INSOLVENCY AND BANKRUPTCY OF AN INDIVIDUAL UNDER THE IBC, CODE, 2016


As per section 101 of the code, When an application under section 94 of the IBC code is admitted by the adjudicating authority under section 100 of the code, the moratorium commences and will cease to exist at the end of 180 days from the date of admission or on the date of the repayment plan is approved by the adjudicating authority under section 114 of the code. 

MORATORIUM.

Moratorium under section 101(2)(a) envisages that “any pending legal action or proceeding with respect to any debt shall be deemed to have been stayed. (b) the creditors shall not initiate any legal action or legal proceedings in respect of any debt; and (c) the debtor shall not transfer, alienate, encumber or dispose of any of his assets or his legal rights or beneficial interest therein;” 

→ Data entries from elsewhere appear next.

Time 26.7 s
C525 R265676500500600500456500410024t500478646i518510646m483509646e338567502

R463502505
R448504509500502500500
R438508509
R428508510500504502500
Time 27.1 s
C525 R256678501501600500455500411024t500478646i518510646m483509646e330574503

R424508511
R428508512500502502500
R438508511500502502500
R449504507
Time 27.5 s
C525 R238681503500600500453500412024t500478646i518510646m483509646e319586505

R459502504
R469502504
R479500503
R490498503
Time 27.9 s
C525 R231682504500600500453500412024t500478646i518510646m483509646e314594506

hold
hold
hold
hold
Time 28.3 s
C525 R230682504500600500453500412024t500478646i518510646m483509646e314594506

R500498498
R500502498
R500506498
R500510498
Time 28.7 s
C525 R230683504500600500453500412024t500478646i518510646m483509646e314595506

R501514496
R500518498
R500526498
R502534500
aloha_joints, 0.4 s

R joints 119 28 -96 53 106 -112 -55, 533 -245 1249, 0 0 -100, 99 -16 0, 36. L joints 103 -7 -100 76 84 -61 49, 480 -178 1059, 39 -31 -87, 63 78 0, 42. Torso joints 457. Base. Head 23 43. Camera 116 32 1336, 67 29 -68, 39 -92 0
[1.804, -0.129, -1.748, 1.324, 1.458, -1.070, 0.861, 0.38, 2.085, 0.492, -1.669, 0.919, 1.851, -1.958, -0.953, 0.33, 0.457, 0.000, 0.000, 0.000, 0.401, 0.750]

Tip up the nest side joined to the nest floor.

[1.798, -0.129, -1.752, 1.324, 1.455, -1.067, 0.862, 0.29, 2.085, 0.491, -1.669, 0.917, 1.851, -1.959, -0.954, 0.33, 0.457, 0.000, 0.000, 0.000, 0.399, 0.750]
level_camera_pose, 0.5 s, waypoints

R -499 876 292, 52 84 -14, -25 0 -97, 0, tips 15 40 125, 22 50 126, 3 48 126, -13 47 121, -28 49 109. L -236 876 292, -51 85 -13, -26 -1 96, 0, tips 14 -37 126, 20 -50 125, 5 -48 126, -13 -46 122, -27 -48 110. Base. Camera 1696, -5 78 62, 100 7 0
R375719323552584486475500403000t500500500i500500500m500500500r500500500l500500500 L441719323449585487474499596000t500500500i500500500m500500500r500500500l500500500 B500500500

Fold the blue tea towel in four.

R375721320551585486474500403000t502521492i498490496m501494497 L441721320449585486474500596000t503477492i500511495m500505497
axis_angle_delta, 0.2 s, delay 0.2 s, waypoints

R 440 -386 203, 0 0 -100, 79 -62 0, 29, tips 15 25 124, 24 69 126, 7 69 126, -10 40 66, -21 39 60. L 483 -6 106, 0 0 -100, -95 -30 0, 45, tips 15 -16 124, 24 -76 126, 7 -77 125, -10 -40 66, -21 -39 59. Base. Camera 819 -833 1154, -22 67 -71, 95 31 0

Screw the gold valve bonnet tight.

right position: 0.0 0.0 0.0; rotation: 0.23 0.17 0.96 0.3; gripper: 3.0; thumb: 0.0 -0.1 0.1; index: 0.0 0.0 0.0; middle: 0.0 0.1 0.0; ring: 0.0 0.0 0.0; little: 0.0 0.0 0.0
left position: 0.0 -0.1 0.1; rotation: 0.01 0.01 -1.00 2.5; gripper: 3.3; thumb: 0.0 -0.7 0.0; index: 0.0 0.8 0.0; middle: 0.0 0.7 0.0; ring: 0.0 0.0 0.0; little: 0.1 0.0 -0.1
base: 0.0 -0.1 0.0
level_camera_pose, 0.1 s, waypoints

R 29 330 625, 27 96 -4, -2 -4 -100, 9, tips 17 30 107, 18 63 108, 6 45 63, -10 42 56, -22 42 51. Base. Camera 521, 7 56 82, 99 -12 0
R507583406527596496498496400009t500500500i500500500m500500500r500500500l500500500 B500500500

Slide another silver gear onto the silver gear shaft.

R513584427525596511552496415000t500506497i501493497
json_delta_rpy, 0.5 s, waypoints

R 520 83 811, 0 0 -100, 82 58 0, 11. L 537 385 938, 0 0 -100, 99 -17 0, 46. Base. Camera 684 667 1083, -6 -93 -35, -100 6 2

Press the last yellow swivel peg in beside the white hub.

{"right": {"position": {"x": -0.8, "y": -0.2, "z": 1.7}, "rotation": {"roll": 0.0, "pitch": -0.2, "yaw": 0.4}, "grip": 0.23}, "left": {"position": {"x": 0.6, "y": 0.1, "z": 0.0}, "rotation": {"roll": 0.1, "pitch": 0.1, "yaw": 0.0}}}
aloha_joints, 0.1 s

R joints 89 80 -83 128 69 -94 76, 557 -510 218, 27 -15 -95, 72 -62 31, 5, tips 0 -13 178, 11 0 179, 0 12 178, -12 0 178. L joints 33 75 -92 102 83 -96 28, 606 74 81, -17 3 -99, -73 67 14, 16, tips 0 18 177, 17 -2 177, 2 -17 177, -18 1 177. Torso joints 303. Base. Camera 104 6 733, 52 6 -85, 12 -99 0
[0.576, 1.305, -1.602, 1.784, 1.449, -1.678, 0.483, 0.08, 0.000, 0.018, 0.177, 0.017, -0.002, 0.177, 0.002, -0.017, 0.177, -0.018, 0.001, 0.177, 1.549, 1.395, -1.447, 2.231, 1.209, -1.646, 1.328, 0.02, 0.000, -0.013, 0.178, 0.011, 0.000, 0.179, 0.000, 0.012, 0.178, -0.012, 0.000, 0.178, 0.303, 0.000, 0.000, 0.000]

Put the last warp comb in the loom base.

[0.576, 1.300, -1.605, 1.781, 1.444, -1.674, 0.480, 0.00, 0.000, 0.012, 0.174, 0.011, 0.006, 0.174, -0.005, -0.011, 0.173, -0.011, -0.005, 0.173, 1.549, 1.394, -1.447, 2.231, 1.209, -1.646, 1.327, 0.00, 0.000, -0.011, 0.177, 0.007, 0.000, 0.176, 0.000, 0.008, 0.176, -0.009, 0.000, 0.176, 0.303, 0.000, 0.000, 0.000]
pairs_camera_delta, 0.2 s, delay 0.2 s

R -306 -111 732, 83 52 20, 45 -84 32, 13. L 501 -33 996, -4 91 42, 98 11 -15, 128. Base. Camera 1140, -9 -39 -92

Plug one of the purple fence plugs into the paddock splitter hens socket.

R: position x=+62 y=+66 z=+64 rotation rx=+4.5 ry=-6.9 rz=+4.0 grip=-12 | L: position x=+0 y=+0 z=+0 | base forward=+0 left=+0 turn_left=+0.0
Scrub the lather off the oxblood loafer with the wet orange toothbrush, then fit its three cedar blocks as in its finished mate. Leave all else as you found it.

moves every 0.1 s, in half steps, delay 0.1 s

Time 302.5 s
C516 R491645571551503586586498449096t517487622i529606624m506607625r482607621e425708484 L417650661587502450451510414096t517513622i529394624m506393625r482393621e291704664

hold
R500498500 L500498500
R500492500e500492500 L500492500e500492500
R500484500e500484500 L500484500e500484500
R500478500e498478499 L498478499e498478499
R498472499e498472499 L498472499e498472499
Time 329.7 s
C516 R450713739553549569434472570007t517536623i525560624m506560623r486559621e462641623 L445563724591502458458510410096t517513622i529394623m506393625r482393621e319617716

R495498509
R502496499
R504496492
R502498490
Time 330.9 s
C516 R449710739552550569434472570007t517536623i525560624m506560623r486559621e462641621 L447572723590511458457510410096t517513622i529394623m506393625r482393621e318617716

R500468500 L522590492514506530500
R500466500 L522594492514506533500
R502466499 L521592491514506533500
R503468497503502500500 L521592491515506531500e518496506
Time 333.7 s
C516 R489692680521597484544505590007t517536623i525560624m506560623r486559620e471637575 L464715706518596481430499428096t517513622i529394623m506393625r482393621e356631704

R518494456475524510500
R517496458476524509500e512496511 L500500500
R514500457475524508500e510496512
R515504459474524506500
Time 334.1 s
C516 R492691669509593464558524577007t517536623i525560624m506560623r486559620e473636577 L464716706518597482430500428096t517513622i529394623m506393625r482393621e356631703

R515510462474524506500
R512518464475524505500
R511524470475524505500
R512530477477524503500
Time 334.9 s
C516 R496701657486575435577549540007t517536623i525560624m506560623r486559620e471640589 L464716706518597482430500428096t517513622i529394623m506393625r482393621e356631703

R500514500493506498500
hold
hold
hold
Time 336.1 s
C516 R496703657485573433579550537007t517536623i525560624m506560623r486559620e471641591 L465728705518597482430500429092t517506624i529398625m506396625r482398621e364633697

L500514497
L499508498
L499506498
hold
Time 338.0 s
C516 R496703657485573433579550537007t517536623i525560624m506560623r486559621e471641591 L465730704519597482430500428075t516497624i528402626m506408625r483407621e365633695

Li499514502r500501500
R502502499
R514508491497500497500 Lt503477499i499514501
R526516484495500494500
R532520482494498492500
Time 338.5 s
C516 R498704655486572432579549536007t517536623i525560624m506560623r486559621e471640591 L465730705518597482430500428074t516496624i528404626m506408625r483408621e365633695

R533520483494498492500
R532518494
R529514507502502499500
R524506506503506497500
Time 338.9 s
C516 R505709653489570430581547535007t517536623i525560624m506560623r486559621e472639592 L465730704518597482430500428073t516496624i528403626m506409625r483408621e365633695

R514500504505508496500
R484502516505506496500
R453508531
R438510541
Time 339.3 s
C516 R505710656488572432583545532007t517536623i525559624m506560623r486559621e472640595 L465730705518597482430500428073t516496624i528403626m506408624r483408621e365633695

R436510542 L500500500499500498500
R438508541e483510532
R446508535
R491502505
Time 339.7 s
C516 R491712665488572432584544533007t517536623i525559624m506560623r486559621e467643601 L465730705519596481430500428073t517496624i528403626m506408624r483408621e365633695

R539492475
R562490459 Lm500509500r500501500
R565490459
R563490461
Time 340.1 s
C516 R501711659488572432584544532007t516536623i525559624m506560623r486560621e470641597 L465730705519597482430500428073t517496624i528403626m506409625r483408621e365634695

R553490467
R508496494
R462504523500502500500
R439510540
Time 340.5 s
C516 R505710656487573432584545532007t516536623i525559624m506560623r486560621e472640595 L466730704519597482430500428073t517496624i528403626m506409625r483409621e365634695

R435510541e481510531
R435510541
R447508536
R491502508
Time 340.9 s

When the Repayment plan is approved by the Adjudicating Authority under section 114 of the code on the basis of the report of the CoC, after successful implementation of the same, an application under section 119 of the code can be applied for the discharge order. Application for bankruptcy under section 121 of the code. 

BANKRUPTCY.

In the event of the Repayment plan being rejected by the Adjudicating authority under section 114 of the code, an application for bankruptcy under section 121 of the code may be preferred. An interim moratorium under section 124 of the code shall commence from the date of making the application till the bankruptcy commencement date. 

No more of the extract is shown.